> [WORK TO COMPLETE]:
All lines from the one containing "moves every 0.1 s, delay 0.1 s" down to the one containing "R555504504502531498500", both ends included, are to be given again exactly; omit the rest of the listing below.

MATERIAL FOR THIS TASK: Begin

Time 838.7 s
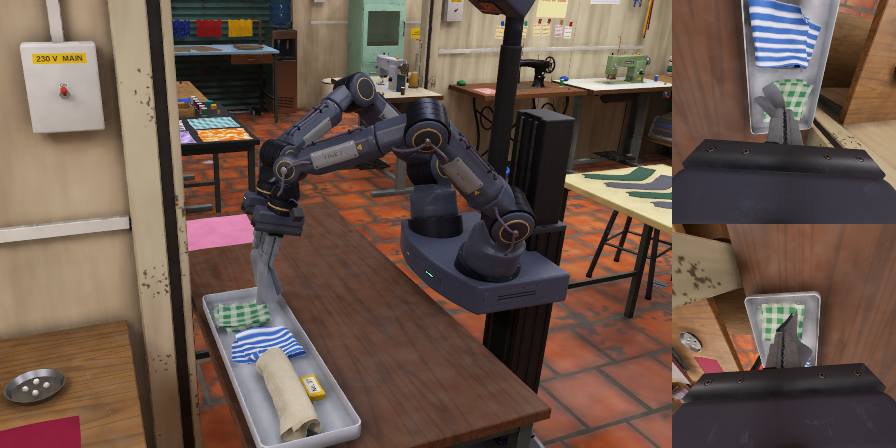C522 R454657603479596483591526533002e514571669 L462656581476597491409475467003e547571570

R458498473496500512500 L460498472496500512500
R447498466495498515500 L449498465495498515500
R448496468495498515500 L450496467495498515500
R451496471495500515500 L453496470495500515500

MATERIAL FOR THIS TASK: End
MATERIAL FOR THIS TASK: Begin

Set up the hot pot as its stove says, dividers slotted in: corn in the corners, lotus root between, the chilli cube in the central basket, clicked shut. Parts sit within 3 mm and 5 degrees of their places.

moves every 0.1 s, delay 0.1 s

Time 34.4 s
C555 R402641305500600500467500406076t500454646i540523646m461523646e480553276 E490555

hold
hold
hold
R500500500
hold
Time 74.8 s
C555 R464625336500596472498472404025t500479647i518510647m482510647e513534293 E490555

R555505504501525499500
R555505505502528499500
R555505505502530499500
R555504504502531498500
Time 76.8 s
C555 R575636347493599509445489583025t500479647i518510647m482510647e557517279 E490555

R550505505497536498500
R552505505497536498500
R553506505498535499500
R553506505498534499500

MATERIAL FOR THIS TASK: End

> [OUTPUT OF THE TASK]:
moves every 0.1 s, delay 0.1 s

Time 34.4 s
C555 R402641305500600500467500406076t500454646i540523646m461523646e480553276 E490555

hold
hold
hold
R500500500
hold
Time 74.8 s
C555 R464625336500596472498472404025t500479647i518510647m482510647e513534293 E490555

R555505504501525499500
R555505505502528499500
R555505505502530499500
R555504504502531498500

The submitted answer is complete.